ISBN: 978-1-84747-498-8
Published: 2008
Pages: 217
Key Themes: abuse in care homes, whistle-blowing, failures of legal system, true story, courage

ALSO AVAILABLE IN PAPERBACK

Book Description and About the Author

Eileen is one of the unsung heroines of our time. Years ago when I opened the first refuge in Chiswick, London in 1971, I was fighting to bring attention to the plight of victims of domestic violence. Nan was the oldest member of our community. She came to take refuge with us after a severe beating from her son. She died as a result of a frenzied attack from him when he was drunk. I was always aware of the level of abuse amongst the fragile elderly people in this country but the battle to even get the subject of domestic violence acknowledged amongst the powers that be in England meant that the plight of the elderly in this country slipped under the radar.

Whistleblowers anywhere in the world have to recognise that they will always be met with derision and abuse. We all grow up with the nursery story of the little boy who pointed to the Emperor with no clothes I always imagined his mother took him off and washed out his mouth with soap. As a nation the English do not like anyone who ‘makes a fuss,’ and I met Eileen when she was already cleaning lavatories to make a living after she was roundly condemned and blackballed by a major Nursing Home provider for daring to criticise their methods of caring for the fragile, elderly patients.

Eileen is an immensely courageous woman and this book is the story of her fight to gain recognition for the rights of the elderly community to be treated with respect and compassion. She tells the story of her brave and ferocious battle in such a way that the reader will be swept along and able to share her triumphs and the lows of what has become her life’s mission. Her sense of humour never deserts her nor her archaic take on the pomposity of most of her enemies.

It is chilling in these pages to read about the lengths people in power are willing to go to stop Eileen and her supporters trying to protect their charges. That a woman of her integrity and compassion should be black balled from the caring profession and forced to clean for a living is a terrible indictment of our society.

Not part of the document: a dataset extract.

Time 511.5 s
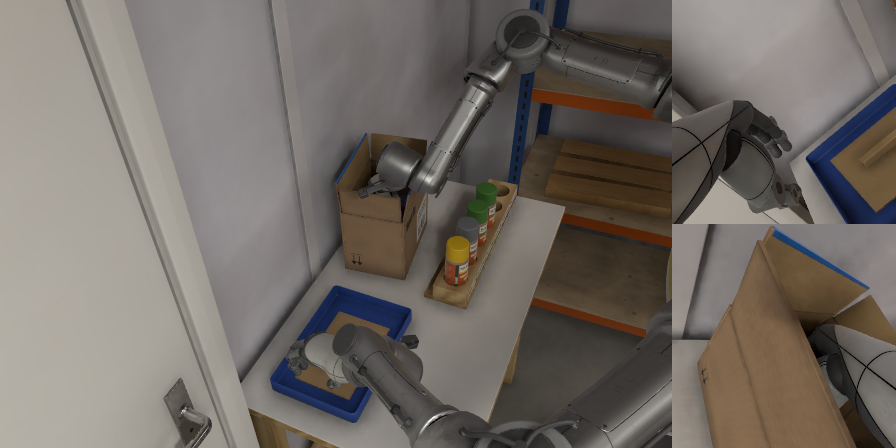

I firmly believe that this book will reach a wide audience. All of us at one time or another will face the future care of our loved ones. Inevitably all of us will also look for caring as we reach an incapacitated old age. It is the Eileen’s of this world who seek to make the changes needed.

Book Extract


I used to be very shy, people that know me as I am now do not believe me when I tell them this.
I would never have complained about anything and had never fought for anything; it was other people who went on demonstrations and protested over injustices. In the past if someone had told me I would be demonstrating over the law’s injustice, dressed as a judge in broad daylight in the middle of London, I would have thought they had taken leave of their senses.

I believe that we all have a limit, a line we will not cross and if we are pushed over that line, and then our true capacity to fight is unleashed. Most of us will never be pushed that far. For those of us pushed far enough to fight back, it’s simply because there are some things you have to fight for.

It’s often the big things that creep up on us, the life changing events are rarely sought out. I did not wake up one morning and think “I will pick a fight with the Government or challenge the whole legal system.” It all seemed perfectly ordinary when I look back.

I worked in retail management all my working life and had reached a stage where sales targets were not the motivation they had once been; I was in a rut and wanted to do something different though I had no idea what exactly.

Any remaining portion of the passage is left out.